Speaking to Zoo magazine, he continued: "I've calmed right down, but I had a run of five nights drinking and I don't know how I used to do it every night. I don't really go into town, but if I do I don't normally make it home!"
He said his role as small time drugs dealer Moz in BBC3 sitcom Ideal has brought some unwanted attention. "The first couple of years out in Spain filming Benidorm every dealer would come up to me and go: 'I've got some good stuff you're gonna love. They'd think they were doing me a favour and slip drugs into my pocket. I'd wake up with an ounce of weed in there!"
Johnny Vegas: Boozy comic sheds six stone as he tries to clean up his act By Beth Neil
30/05/2009
mirror.co.uk
He’s the hellraising heavyweight comic rarely seen without a pint of Guinness in his hand. But funnyman Johnny Vegas admits the party’s over after his chaotic lifestyle started to threaten his ability to work. Cutting out the crazy all-night drinking sessions has helped the Benidorm star to shed an impressive six stone. He might have quit life in the fast lane. But looking trimmer and healthier than ever, the 37-year-old dad-of-one has given up kebabs as well as the black stuff – and says being around for his son was the secret inspiration behind his weight loss.
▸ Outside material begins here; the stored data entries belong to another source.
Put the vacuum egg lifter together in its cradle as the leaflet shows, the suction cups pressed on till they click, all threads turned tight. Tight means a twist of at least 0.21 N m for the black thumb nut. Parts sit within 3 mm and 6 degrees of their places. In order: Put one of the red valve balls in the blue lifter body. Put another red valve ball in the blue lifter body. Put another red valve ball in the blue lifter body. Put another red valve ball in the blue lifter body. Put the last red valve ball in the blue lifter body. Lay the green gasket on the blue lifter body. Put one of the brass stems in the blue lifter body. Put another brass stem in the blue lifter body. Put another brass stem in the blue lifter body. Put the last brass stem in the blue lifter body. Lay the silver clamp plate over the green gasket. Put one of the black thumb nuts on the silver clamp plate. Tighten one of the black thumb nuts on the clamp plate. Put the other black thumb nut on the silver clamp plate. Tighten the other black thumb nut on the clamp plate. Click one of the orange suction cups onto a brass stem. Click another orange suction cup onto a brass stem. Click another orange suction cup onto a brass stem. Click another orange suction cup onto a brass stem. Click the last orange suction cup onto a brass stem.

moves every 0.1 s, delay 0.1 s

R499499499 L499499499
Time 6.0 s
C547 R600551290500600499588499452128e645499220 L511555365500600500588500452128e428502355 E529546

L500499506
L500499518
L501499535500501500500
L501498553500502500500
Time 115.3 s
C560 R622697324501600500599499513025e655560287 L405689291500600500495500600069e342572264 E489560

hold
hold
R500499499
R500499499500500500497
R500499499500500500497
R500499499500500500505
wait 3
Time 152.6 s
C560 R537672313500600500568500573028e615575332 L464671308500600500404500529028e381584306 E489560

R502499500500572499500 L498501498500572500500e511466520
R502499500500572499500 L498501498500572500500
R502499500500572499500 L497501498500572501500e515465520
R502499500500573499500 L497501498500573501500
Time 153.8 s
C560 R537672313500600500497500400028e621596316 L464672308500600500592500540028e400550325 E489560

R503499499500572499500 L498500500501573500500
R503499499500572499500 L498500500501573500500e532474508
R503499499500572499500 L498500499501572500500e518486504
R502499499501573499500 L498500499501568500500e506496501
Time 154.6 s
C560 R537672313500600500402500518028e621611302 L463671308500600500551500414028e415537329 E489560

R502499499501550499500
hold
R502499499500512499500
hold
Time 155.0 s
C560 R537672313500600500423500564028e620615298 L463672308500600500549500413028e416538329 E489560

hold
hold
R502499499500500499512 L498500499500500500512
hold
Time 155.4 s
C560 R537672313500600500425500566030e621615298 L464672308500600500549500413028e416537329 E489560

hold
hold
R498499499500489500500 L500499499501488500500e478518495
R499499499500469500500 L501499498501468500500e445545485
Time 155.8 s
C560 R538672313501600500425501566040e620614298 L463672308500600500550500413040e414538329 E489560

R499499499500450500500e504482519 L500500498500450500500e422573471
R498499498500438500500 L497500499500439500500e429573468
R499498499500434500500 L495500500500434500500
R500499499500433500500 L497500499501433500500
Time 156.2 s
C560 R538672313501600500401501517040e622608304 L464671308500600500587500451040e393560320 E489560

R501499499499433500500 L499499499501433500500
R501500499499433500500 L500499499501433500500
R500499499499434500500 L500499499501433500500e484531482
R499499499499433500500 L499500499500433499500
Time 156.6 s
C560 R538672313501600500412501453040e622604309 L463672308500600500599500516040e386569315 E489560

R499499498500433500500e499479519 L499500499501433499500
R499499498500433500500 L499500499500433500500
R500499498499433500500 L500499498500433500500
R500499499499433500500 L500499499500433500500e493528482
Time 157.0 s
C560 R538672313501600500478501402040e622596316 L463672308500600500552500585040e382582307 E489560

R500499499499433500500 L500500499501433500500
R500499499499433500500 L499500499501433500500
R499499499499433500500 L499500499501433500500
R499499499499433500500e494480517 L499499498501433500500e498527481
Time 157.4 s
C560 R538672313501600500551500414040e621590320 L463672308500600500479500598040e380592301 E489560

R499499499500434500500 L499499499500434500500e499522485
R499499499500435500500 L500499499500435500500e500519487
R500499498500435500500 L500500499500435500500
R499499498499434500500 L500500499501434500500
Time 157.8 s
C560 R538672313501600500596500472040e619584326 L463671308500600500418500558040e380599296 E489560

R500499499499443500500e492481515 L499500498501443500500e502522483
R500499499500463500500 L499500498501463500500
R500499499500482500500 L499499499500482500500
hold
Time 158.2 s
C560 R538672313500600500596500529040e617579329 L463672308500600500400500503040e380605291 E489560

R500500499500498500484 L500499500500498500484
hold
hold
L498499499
Speaking exclusively to the Mirror ahead of tomorrow night’s Benidorm one-hour special, he says, in his familiar rasp: “The wild days are over. I can’t do it. I really can’t. I think I’m realising more and more that I’ve got a job to do and I can’t be doing the big nights out and working to my full potential the next day. I feel much better for it.
“Looking back on filming the first two series of Benidorm, I don’t know how I did it. An early night was 4am and I simply can’t do it anymore. People want to buy me a drink which is really nice. But if I had a drink with every single person who offered, I’d be pie-eyed the whole time. So I’m quite happily dull having quiet nights in with me decaf.”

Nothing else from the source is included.